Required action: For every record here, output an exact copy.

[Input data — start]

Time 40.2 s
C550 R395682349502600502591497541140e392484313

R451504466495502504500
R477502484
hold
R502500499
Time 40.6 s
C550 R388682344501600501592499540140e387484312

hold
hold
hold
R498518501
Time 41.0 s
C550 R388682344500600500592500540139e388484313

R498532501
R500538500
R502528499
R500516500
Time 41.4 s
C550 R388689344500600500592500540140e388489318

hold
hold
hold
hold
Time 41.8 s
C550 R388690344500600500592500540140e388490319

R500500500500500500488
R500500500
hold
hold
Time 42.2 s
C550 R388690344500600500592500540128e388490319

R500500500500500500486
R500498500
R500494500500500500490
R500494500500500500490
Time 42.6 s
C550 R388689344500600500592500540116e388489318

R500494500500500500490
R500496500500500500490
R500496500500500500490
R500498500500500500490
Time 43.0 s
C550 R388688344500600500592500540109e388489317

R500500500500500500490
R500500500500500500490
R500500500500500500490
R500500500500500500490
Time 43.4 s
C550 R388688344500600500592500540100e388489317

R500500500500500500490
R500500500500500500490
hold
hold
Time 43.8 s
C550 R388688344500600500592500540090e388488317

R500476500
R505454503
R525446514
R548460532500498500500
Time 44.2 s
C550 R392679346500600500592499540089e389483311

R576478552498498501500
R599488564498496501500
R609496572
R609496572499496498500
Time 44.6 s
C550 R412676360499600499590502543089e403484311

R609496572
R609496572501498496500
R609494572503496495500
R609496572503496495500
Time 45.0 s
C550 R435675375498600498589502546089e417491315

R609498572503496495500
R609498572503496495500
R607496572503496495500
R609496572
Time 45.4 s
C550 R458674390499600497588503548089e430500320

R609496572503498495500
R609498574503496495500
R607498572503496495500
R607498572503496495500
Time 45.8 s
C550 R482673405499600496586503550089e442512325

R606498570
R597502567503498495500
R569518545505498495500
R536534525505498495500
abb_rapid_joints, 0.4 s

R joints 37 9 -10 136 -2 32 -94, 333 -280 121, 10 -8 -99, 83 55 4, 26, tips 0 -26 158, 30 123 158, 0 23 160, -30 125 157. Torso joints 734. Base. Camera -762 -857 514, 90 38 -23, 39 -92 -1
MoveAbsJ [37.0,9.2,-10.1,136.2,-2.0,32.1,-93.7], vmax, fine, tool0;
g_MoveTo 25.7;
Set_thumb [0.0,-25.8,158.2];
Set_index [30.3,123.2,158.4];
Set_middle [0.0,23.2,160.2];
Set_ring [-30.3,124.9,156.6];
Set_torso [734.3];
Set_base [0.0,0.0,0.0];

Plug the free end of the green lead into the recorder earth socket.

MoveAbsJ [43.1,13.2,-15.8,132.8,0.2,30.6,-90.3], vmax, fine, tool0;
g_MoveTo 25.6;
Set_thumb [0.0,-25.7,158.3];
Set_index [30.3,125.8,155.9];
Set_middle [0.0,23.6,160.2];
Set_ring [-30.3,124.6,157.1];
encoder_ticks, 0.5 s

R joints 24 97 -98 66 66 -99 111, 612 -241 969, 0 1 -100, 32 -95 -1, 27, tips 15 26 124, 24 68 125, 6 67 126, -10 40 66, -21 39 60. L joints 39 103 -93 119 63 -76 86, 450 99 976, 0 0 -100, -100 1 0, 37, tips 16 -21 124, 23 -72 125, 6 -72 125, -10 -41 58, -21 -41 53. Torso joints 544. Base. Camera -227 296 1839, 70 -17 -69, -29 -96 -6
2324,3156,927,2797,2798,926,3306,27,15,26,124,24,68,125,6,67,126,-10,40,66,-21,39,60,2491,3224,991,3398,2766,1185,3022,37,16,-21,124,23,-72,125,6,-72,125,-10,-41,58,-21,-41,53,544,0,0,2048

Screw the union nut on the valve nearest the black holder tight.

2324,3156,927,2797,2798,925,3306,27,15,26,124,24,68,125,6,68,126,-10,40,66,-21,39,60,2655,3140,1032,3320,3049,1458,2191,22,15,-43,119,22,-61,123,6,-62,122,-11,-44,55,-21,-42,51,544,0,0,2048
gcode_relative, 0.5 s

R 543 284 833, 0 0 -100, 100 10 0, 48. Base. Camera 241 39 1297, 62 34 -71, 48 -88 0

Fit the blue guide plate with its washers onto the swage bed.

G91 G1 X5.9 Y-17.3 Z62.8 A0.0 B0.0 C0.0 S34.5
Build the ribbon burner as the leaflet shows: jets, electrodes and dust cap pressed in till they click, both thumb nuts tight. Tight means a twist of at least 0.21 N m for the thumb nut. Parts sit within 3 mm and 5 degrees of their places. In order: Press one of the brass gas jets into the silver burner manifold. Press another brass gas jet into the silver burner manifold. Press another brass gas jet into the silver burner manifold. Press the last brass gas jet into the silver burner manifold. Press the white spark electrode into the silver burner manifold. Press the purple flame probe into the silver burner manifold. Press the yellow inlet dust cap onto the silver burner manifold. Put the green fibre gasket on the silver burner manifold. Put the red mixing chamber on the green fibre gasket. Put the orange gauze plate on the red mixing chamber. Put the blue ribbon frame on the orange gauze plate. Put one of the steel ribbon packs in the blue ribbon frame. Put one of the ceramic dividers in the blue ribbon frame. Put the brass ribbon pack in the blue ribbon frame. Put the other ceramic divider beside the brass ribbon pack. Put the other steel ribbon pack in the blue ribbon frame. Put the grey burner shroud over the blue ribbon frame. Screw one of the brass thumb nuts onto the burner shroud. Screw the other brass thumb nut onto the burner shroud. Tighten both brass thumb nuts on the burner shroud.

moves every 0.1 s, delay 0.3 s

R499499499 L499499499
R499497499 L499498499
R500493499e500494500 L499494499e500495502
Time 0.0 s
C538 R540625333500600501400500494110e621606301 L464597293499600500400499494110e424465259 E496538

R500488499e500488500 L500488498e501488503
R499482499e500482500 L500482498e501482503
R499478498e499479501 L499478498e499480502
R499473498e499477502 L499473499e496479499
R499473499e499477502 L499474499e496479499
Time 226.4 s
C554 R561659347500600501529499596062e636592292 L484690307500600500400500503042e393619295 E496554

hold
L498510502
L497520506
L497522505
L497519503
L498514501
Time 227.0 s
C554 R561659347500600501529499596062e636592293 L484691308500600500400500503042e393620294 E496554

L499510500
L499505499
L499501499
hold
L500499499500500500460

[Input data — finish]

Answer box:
Time 40.2 s
C550 R395682349502600502591497541140e392484313

R451504466495502504500
R477502484
hold
R502500499
Time 40.6 s
C550 R388682344501600501592499540140e387484312

hold
hold
hold
R498518501
Time 41.0 s
C550 R388682344500600500592500540139e388484313

R498532501
R500538500
R502528499
R500516500
Time 41.4 s
C550 R388689344500600500592500540140e388489318

hold
hold
hold
hold
Time 41.8 s
C550 R388690344500600500592500540140e388490319

R500500500500500500488
R500500500
hold
hold
Time 42.2 s
C550 R388690344500600500592500540128e388490319

R500500500500500500486
R500498500
R500494500500500500490
R500494500500500500490
Time 42.6 s
C550 R388689344500600500592500540116e388489318

R500494500500500500490
R500496500500500500490
R500496500500500500490
R500498500500500500490
Time 43.0 s
C550 R388688344500600500592500540109e388489317

R500500500500500500490
R500500500500500500490
R500500500500500500490
R500500500500500500490
Time 43.4 s
C550 R388688344500600500592500540100e388489317

R500500500500500500490
R500500500500500500490
hold
hold
Time 43.8 s
C550 R388688344500600500592500540090e388488317

R500476500
R505454503
R525446514
R548460532500498500500
Time 44.2 s
C550 R392679346500600500592499540089e389483311

R576478552498498501500
R599488564498496501500
R609496572
R609496572499496498500
Time 44.6 s
C550 R412676360499600499590502543089e403484311

R609496572
R609496572501498496500
R609494572503496495500
R609496572503496495500
Time 45.0 s
C550 R435675375498600498589502546089e417491315

R609498572503496495500
R609498572503496495500
R607496572503496495500
R609496572
Time 45.4 s
C550 R458674390499600497588503548089e430500320

R609496572503498495500
R609498574503496495500
R607498572503496495500
R607498572503496495500
Time 45.8 s
C550 R482673405499600496586503550089e442512325

R606498570
R597502567503498495500
R569518545505498495500
R536534525505498495500
abb_rapid_joints, 0.4 s

R joints 37 9 -10 136 -2 32 -94, 333 -280 121, 10 -8 -99, 83 55 4, 26, tips 0 -26 158, 30 123 158, 0 23 160, -30 125 157. Torso joints 734. Base. Camera -762 -857 514, 90 38 -23, 39 -92 -1
MoveAbsJ [37.0,9.2,-10.1,136.2,-2.0,32.1,-93.7], vmax, fine, tool0;
g_MoveTo 25.7;
Set_thumb [0.0,-25.8,158.2];
Set_index [30.3,123.2,158.4];
Set_middle [0.0,23.2,160.2];
Set_ring [-30.3,124.9,156.6];
Set_torso [734.3];
Set_base [0.0,0.0,0.0];

Plug the free end of the green lead into the recorder earth socket.

MoveAbsJ [43.1,13.2,-15.8,132.8,0.2,30.6,-90.3], vmax, fine, tool0;
g_MoveTo 25.6;
Set_thumb [0.0,-25.7,158.3];
Set_index [30.3,125.8,155.9];
Set_middle [0.0,23.6,160.2];
Set_ring [-30.3,124.6,157.1];
encoder_ticks, 0.5 s

R joints 24 97 -98 66 66 -99 111, 612 -241 969, 0 1 -100, 32 -95 -1, 27, tips 15 26 124, 24 68 125, 6 67 126, -10 40 66, -21 39 60. L joints 39 103 -93 119 63 -76 86, 450 99 976, 0 0 -100, -100 1 0, 37, tips 16 -21 124, 23 -72 125, 6 -72 125, -10 -41 58, -21 -41 53. Torso joints 544. Base. Camera -227 296 1839, 70 -17 -69, -29 -96 -6
2324,3156,927,2797,2798,926,3306,27,15,26,124,24,68,125,6,67,126,-10,40,66,-21,39,60,2491,3224,991,3398,2766,1185,3022,37,16,-21,124,23,-72,125,6,-72,125,-10,-41,58,-21,-41,53,544,0,0,2048

Screw the union nut on the valve nearest the black holder tight.

2324,3156,927,2797,2798,925,3306,27,15,26,124,24,68,125,6,68,126,-10,40,66,-21,39,60,2655,3140,1032,3320,3049,1458,2191,22,15,-43,119,22,-61,123,6,-62,122,-11,-44,55,-21,-42,51,544,0,0,2048
gcode_relative, 0.5 s

R 543 284 833, 0 0 -100, 100 10 0, 48. Base. Camera 241 39 1297, 62 34 -71, 48 -88 0

Fit the blue guide plate with its washers onto the swage bed.

G91 G1 X5.9 Y-17.3 Z62.8 A0.0 B0.0 C0.0 S34.5
Build the ribbon burner as the leaflet shows: jets, electrodes and dust cap pressed in till they click, both thumb nuts tight. Tight means a twist of at least 0.21 N m for the thumb nut. Parts sit within 3 mm and 5 degrees of their places. In order: Press one of the brass gas jets into the silver burner manifold. Press another brass gas jet into the silver burner manifold. Press another brass gas jet into the silver burner manifold. Press the last brass gas jet into the silver burner manifold. Press the white spark electrode into the silver burner manifold. Press the purple flame probe into the silver burner manifold. Press the yellow inlet dust cap onto the silver burner manifold. Put the green fibre gasket on the silver burner manifold. Put the red mixing chamber on the green fibre gasket. Put the orange gauze plate on the red mixing chamber. Put the blue ribbon frame on the orange gauze plate. Put one of the steel ribbon packs in the blue ribbon frame. Put one of the ceramic dividers in the blue ribbon frame. Put the brass ribbon pack in the blue ribbon frame. Put the other ceramic divider beside the brass ribbon pack. Put the other steel ribbon pack in the blue ribbon frame. Put the grey burner shroud over the blue ribbon frame. Screw one of the brass thumb nuts onto the burner shroud. Screw the other brass thumb nut onto the burner shroud. Tighten both brass thumb nuts on the burner shroud.

moves every 0.1 s, delay 0.3 s

R499499499 L499499499
R499497499 L499498499
R500493499e500494500 L499494499e500495502
Time 0.0 s
C538 R540625333500600501400500494110e621606301 L464597293499600500400499494110e424465259 E496538

R500488499e500488500 L500488498e501488503
R499482499e500482500 L500482498e501482503
R499478498e499479501 L499478498e499480502
R499473498e499477502 L499473499e496479499
R499473499e499477502 L499474499e496479499
Time 226.4 s
C554 R561659347500600501529499596062e636592292 L484690307500600500400500503042e393619295 E496554

hold
L498510502
L497520506
L497522505
L497519503
L498514501
Time 227.0 s
C554 R561659347500600501529499596062e636592293 L484691308500600500400500503042e393620294 E496554

L499510500
L499505499
L499501499
hold
L500499499500500500460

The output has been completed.